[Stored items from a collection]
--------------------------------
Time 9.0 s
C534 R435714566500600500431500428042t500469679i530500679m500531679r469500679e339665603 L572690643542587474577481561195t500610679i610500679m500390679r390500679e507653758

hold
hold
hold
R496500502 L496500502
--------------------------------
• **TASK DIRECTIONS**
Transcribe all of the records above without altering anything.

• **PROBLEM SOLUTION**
Time 9.0 s
C534 R435714566500600500431500428042t500469679i530500679m500531679r469500679e339665603 L572690643542587474577481561195t500610679i610500679m500390679r390500679e507653758

hold
hold
hold
R496500502 L496500502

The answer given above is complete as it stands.